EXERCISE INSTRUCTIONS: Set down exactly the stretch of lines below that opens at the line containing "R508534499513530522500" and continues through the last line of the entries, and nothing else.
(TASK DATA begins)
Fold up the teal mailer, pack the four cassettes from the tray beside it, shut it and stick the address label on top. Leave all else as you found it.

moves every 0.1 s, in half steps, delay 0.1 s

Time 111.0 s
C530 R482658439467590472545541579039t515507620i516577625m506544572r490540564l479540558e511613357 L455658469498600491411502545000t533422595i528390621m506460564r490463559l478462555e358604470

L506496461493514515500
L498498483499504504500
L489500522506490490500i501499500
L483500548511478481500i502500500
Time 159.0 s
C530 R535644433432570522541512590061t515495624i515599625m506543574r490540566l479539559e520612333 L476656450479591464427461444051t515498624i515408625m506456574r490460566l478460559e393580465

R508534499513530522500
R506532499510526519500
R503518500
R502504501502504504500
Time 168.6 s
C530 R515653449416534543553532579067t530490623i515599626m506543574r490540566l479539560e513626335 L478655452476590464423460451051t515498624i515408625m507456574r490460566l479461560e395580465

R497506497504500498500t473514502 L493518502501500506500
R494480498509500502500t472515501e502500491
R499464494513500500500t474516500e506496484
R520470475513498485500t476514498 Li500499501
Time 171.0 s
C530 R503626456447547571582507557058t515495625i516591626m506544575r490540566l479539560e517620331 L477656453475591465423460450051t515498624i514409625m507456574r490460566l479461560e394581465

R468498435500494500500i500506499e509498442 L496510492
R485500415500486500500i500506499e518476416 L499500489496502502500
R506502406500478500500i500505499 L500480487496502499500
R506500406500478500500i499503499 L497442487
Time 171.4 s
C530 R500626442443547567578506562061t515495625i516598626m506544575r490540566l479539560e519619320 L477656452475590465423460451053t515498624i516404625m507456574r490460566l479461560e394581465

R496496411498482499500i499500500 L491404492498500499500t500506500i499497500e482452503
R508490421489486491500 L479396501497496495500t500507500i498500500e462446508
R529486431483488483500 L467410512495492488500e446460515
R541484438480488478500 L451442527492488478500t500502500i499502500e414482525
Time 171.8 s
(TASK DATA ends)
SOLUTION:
R508534499513530522500
R506532499510526519500
R503518500
R502504501502504504500
Time 168.6 s
C530 R515653449416534543553532579067t530490623i515599626m506543574r490540566l479539560e513626335 L478655452476590464423460451051t515498624i515408625m507456574r490460566l479461560e395580465

R497506497504500498500t473514502 L493518502501500506500
R494480498509500502500t472515501e502500491
R499464494513500500500t474516500e506496484
R520470475513498485500t476514498 Li500499501
Time 171.0 s
C530 R503626456447547571582507557058t515495625i516591626m506544575r490540566l479539560e517620331 L477656453475591465423460450051t515498624i514409625m507456574r490460566l479461560e394581465

R468498435500494500500i500506499e509498442 L496510492
R485500415500486500500i500506499e518476416 L499500489496502502500
R506502406500478500500i500505499 L500480487496502499500
R506500406500478500500i499503499 L497442487
Time 171.4 s
C530 R500626442443547567578506562061t515495625i516598626m506544575r490540566l479539560e519619320 L477656452475590465423460451053t515498624i516404625m507456574r490460566l479461560e394581465

R496496411498482499500i499500500 L491404492498500499500t500506500i499497500e482452503
R508490421489486491500 L479396501497496495500t500507500i498500500e462446508
R529486431483488483500 L467410512495492488500e446460515
R541484438480488478500 L451442527492488478500t500502500i499502500e414482525
Time 171.8 s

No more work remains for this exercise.